An installation view of “Alicja Kwade: Telos Tales” at Pace Gallery. Photography courtesy Pace Gallery

Throughout her career, Alicja Kwade has braided together art, physics and mathematics to question the structure of reality—constructing sculptures and installations that propose new modes of coexistence between the anthropic and the natural. For her first major solo exhibition since joining Pace’s roster last year, she takes over the gallery’s 508 and 510 Chelsea spaces with a never-before-seen monumental sculpture alongside a suite of new mixed-media works. Here, Kwade appears to press even further into the integration of human systems and organic matter: bronze tree branches twist through metal scaffolding that echoes the vertical logic of New York’s skyline. “New York is New York—it’s like this grid, this structure,” she tells Observer, walking through the gallery just hours before the opening. “It’s all about human constructions, this human-built reality emerging from, or imposed onto, nature.”

At the core is a question about the frameworks humans have built to govern, shape and—often futilely—contain the unruly nature of the cosmic phenomena that underpin everyday life. Kwade pushes back against the illusion of control, investigating the limits of human dominion over nature and probing where those boundaries are drawn—and where they inevitably begin to dissolve.

Alicja Kwade. © Doro Zinn

Inside these structures, time advances to the sterile rhythm of minimalist, aseptic clocks—devices that one might find in a hospital or laboratory—encased in metal tubes that act as tunnels into the enigma of time and space. Humanity has long attempted to comprehend, quantify and contain these dimensions using systems of codes and languages that, in the end, are more arbitrary than absolute. “This speaks to this kind of human-made reality, but also this kind of perpetual human desire to elevate, to build up, reach this order,” Kwade comments, as we discuss the frameworks we’ve constructed—an architecture of meaning that may comfort, but ultimately is indicative of an anthropocentric view of existence. “We don’t know if mathematics came from heaven, if it’s truly just there and we just picked it, or if we invented it. We still don’t know.”

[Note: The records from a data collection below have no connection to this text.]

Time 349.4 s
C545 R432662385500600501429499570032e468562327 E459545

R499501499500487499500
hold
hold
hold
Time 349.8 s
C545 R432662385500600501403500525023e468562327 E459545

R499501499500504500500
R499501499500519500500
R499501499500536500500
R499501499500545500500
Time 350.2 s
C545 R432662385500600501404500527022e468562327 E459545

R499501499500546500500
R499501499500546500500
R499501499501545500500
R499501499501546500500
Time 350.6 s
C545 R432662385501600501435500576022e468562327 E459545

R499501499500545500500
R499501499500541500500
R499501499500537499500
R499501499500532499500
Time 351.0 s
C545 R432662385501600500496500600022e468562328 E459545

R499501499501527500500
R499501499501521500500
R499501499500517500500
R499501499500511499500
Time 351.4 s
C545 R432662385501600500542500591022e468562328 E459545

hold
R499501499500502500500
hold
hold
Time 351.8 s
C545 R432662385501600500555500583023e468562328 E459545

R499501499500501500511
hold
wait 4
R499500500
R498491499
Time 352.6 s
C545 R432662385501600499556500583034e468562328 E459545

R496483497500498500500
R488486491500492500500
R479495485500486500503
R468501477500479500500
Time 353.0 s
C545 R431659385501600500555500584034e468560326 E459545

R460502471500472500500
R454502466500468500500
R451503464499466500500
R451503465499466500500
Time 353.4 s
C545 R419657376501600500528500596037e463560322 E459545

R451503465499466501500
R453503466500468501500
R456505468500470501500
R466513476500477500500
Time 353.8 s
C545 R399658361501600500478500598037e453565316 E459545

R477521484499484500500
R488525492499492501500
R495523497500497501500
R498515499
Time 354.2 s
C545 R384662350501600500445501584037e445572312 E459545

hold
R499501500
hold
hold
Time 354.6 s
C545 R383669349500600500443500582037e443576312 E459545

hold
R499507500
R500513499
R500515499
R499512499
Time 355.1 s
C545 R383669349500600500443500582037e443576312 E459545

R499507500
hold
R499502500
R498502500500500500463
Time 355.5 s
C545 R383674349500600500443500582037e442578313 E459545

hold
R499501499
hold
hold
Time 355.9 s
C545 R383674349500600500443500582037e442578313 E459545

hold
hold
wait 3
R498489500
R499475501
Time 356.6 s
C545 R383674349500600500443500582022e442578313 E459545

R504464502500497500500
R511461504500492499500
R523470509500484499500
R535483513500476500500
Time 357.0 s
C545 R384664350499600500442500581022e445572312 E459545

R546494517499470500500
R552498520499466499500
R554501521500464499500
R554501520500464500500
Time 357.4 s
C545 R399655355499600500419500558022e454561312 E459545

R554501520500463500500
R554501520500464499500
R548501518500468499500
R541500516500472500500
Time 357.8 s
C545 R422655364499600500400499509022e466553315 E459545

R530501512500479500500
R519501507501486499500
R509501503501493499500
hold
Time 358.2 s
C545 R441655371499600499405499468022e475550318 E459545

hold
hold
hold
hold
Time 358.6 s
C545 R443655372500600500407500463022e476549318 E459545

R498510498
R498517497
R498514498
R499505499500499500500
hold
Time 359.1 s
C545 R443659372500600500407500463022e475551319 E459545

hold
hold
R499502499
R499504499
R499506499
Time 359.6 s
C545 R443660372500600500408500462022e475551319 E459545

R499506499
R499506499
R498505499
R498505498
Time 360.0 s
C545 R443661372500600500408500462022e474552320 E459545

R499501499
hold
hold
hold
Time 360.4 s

Architecture, engineering, mathematics and time reveal themselves here as human-centered tools—conceptual structures invented to parse a reality shaped not by order, but by entropy. This is a universe in continuous motion, sculpted by the restless circulation of matter and energy, indifferent to our desire for permanence and inclined toward instability, decay and chance. And yet, it is precisely within these systems of order that human society takes root. “We put it in a shape, we give it numbers we give it structures, and then we can communicate and build up something like social interactions and society in general,” Kwade reflects.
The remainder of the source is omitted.